Pemkab Aceh Tamiang Gencarkan Pangan Murah Tekan Harga Beras

Aceh, Berita, Ekonomi24 Dilihat

Aceh Tamiang, TERASMEDIA.NET – Pemerintah Kabupaten Aceh Tamiang terus menggencarkan Gerakan Pangan Murah (GPM) sebagai langkah nyata mengendalikan lonjakan harga beras yang terjadi sejak Mei 2026. Melalui Dinas Pangan, Kelautan dan Perikanan bekerja sama dengan Perum Bulog Cabang Langsa, program ini dilaksanakan secara bertahap hingga menjangkau berbagai kecamatan agar masyarakat tetap memperoleh beras dengan harga terjangkau.

Hingga pertengahan Juli 2026, Gerakan Pangan Murah telah menjangkau tujuh kecamatan, yakni Kota Kuala Simpang, Karang Baru, Bandar Pusaka, Bendahara, Tenggulun, Tamiang Hulu, dan Kejuruan Muda. Dari pelaksanaan program tersebut, sebanyak 53,8 ton beras Stabilisasi Pasokan dan Harga Pangan (SPHP) telah disalurkan langsung kepada masyarakat sebagai bagian dari upaya pemerintah menjaga stabilitas pasokan dan harga pangan.

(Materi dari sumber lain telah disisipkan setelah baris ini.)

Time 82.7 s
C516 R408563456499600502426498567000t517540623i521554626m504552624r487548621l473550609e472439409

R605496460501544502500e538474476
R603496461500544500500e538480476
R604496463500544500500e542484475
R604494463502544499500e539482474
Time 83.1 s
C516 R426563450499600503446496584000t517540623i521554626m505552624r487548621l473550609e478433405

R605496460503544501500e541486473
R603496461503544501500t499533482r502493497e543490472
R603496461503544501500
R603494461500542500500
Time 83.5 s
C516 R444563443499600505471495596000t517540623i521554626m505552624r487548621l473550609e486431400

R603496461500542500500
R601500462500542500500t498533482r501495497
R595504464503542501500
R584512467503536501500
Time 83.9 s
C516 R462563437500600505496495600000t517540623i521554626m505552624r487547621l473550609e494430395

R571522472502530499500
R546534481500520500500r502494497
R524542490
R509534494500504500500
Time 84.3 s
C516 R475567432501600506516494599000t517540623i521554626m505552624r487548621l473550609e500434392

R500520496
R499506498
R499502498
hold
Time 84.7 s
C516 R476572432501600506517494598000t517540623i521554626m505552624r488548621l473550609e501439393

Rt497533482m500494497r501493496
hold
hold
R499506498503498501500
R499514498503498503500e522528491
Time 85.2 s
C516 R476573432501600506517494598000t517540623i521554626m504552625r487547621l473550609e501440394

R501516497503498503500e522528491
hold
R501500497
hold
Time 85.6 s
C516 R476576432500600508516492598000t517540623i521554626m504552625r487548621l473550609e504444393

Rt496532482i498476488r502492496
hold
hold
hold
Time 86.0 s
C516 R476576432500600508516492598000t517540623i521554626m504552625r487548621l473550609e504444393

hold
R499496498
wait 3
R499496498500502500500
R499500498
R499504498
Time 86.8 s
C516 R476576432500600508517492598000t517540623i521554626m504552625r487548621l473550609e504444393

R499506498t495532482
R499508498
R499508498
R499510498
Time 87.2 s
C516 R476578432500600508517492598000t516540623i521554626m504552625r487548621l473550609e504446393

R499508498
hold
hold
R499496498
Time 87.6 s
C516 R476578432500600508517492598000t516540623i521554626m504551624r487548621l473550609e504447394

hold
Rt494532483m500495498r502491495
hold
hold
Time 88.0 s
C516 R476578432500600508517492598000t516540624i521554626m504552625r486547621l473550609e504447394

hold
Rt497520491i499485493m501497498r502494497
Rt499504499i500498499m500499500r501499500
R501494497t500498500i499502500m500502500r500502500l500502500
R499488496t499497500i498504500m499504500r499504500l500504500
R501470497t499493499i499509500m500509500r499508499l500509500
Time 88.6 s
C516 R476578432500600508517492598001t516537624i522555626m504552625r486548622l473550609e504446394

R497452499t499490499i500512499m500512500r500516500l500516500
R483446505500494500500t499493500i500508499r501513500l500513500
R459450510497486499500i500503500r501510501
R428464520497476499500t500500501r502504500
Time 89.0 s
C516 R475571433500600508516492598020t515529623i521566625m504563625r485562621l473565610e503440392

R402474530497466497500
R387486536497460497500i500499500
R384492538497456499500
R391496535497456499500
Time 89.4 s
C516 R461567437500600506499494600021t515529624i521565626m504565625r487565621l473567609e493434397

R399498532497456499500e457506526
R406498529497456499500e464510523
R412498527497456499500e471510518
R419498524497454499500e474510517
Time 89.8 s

Program tersebut kembali digelar pada Kamis (23/7/2026) di Pekan Seruway, Kecamatan Seruway, dengan target penyaluran 10 ton atau 10.000 kilogram beras SPHP. Beras dikemas dalam ukuran 5 kilogram dan dijual seharga Rp61.000 per kemasan, lebih rendah dari Harga Eceran Tertinggi (HET) sebesar Rp65.000 dan jauh di bawah harga beras medium di pasaran yang saat ini berkisar antara Rp84.000 hingga Rp87.000 per kemasan 5 kilogram.

Baca Juga :  Peran Strategis Hak Tanggungan dalam Melindungi Kepentingan Kreditur dan Debitur

Setiap warga dibatasi membeli maksimal dua kemasan agar distribusi berlangsung merata dan dapat dinikmati lebih banyak keluarga yang membutuhkan.

Sekretaris Dinas Pangan, Kelautan dan Perikanan Kabupaten Aceh Tamiang, Syoekrie, SP, M.Si, kepada TERASMEDIA.NET, Kamis (23/7/2026), mengatakan bahwa Gerakan Pangan Murah merupakan bentuk komitmen pemerintah daerah dalam melindungi masyarakat dari dampak kenaikan harga bahan pangan, khususnya beras.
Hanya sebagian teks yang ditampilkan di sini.